Inco’s Web site states that a hydrometallurgical (hydromet) processing demonstration plant at Argentia will be ready in 2006, when the mill in Voisey’s Bay starts producing concentrate. We are told that the hydromet process is safer and cleaner than smelting technologies, though the process remains untested.

The Web site goes on to say that a commercial hydromet processing plant will be commissioned at Argentia in late 2011, unless Inco is unable, for “technical or economic reasons”, to build it, in which case they will build a conventional refinery, (their original preference), which poses a whole range of other environmental concerns. On the subjects of environment and health, the Web site of Inco’s subsidiary, Voisey’s Bay Nickel, guarantees that it will apply “appropriate” pollution prevention principles and environmental and health and safety risk management practices. It states that it will comply with existing environmental legislation, but in the absence of legislation, will apply “cost-effective best management practices.” Unfortunately, but not surprisingly, there is such an absence in many areas.

The breezy statement that an Environmental Impact Assessment will be done before the construction of the commercial plant in 2011 glosses over the fact that the demo plant, which will have already been in operation for 5 years by 2011, will not be assessed.

Listen to the villagers of Sulawesi, the hill-farmers of Guatemala, the hungry pensioners in Sudbury, and the sick kids in Port Colborne. They know how Inco does business. Inco’s policy over the years has been to make a mess, deny responsibility if possible, fight charges in court if not and as a last resort, pay a pittance in fines as a cost of doing business. There is no reason to expect special treatment for Newfoundland and Labrador.

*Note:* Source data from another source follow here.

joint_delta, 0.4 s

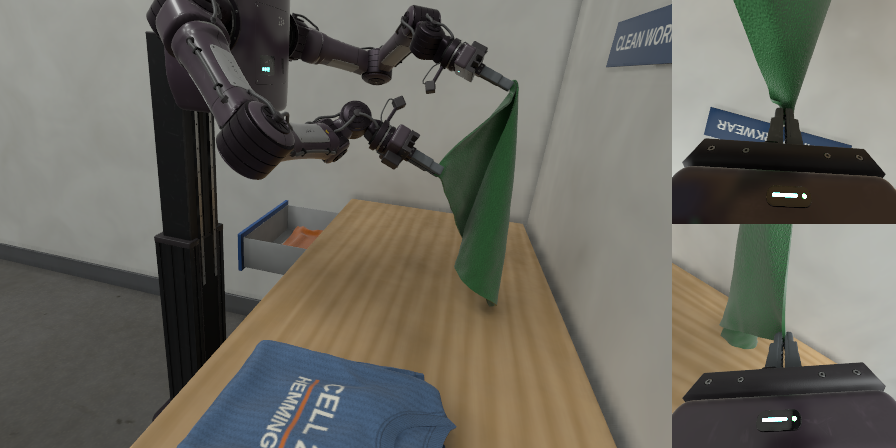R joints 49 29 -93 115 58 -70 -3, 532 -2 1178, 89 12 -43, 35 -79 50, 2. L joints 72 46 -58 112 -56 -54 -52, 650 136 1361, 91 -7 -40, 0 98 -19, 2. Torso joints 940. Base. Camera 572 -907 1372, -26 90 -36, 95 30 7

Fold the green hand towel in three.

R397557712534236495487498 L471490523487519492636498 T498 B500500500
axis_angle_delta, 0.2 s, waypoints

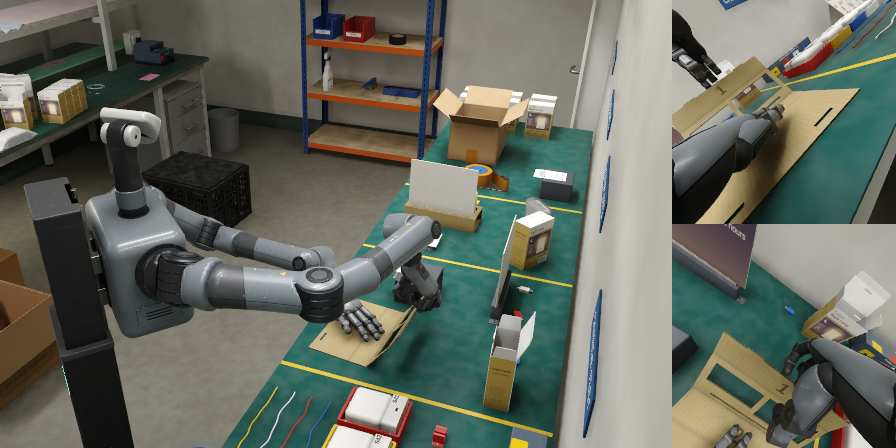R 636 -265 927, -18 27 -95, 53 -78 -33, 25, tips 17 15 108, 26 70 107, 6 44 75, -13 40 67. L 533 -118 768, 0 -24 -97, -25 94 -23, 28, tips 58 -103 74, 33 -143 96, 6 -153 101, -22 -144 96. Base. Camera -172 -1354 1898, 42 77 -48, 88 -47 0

Inco will only do what it is forced to do by legislation and by public opinion that is wide-spread enough to affect its share prices. If we want an Environmental Impact Assessment for the hydromet demo project we will have to demand it. If we want the best in environmental protection for our lands and safe working conditions for our people we will have to insist on them. If we want Inco to pay a fair share of corporate taxes and royalties on the resources they use we will have to make it clear that we will accept no less.

Inco has the expertise and experience, and the money, to do things right.Our government has the responsibility to protect public health and the environment. But it is ultimately up to us to make sure that these things happen.